The platform’s success has brought scrutiny. In the first couple of years of his tenure with Alt News, Zubair was doxxed by an anonymous Twitter account that circulated private photos of him with the slanderous accusation that he was a Middle Eastern plant, “funded by Arabs from Dubai,” he recalled from the post. Last year, he was the target of two criminal cases accusing him of harassment and torture of a minor. He dismissed the case as “completely bogus.” And in February, a sinister video calling for Zubair and several other journalists to be hanged circulated on Facebook, which, according to Sinha, did not act on requests from Alt News to take it down. The video also appeared on YouTube, WhatsApp, and Twitter, where a BJP leader shared it with his more than 100,000 followers.
It doesn’t escape Zubair that he’s often the main target of harassment facing Alt News. He is the most prominent Muslim face of the organization, and the prime minister’s Hindu-nationalist supporters circle him like vultures. “They could have gone after so many things,” he says. “But they chose me.” For years, he had shrugged off the abuse. But the hanging video shook Zubair. His family too, some of whom suggested that he return to the safe terrain of telecoms engineering. Zubair even, briefly, considered it, but ultimately, he stuck with Alt News. “My job is risky,” he conceded. “But it’s the need of the hour.”
Throughout our many conversations, Zubair and Pratik Sinha were careful to avoid references to their personal lives. If they once alluded to such things on their social media platforms, it’s no longer the case. Zubair learned his lesson the hard way: The photos used to dox him were leaked by Facebook friends. Sinha has moved the website’s communication servers to Europe, where data-protection laws are stronger. “Zubair didn’t commit a crime,” Nirjhari Sinha says. “Pratik hasn’t committed a crime. They don’t need an incentive to put you in jail.”

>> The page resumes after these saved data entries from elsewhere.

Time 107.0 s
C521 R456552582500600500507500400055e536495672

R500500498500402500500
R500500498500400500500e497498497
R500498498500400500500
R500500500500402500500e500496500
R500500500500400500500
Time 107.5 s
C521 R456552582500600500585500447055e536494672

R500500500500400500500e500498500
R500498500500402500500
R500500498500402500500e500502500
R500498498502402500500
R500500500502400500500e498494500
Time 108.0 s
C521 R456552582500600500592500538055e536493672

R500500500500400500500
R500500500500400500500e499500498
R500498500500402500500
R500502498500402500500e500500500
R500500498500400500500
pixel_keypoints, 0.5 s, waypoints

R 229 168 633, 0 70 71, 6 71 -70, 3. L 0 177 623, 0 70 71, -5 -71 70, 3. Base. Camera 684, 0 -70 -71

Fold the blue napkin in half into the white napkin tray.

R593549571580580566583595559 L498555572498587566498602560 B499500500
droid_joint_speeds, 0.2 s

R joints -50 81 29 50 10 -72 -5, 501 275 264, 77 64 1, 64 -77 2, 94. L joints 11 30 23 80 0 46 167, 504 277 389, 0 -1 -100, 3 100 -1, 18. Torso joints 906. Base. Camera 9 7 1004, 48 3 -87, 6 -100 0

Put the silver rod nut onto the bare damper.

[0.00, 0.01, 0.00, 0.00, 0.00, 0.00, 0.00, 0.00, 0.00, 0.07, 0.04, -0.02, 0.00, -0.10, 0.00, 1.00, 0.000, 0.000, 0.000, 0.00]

India is currently grappling with a devastating second wave of Covid-19. A lack of accountability and preparedness from the government has forced people to crowdfund resources and information. On Twitter, Indians are begging for the antiviral drug remdesivir and for information about where to buy oxygen cylinders. These desperate pleas might at least have been amplified by government leaders with huge audiences, but they’ve largely been ignored and sometimes, ironically, labeled as false. On April 27, the BJP’s social media chief used Twitter to circulate misinformation that placed the blame for the pandemic on opposition politicians. The next day, it was reported that India’s Covid-19 death total had passed 200,000. “They are trying to cover for Modi even now,” says Nirjhari Sinha.
At a time when the country is facing its greatest challenge yet, India’s climate of misinformation promises to give the fact-checkers of Alt News more work than they can handle. “If you don’t want people to talk about core issues,” Sinha says, “you invest in hate.”
But Sinha senses his time may be short. He mused, “I do believe that some of us prominent journalists— I don’t know if it’s going to be me or Zubair — will end up in jail.”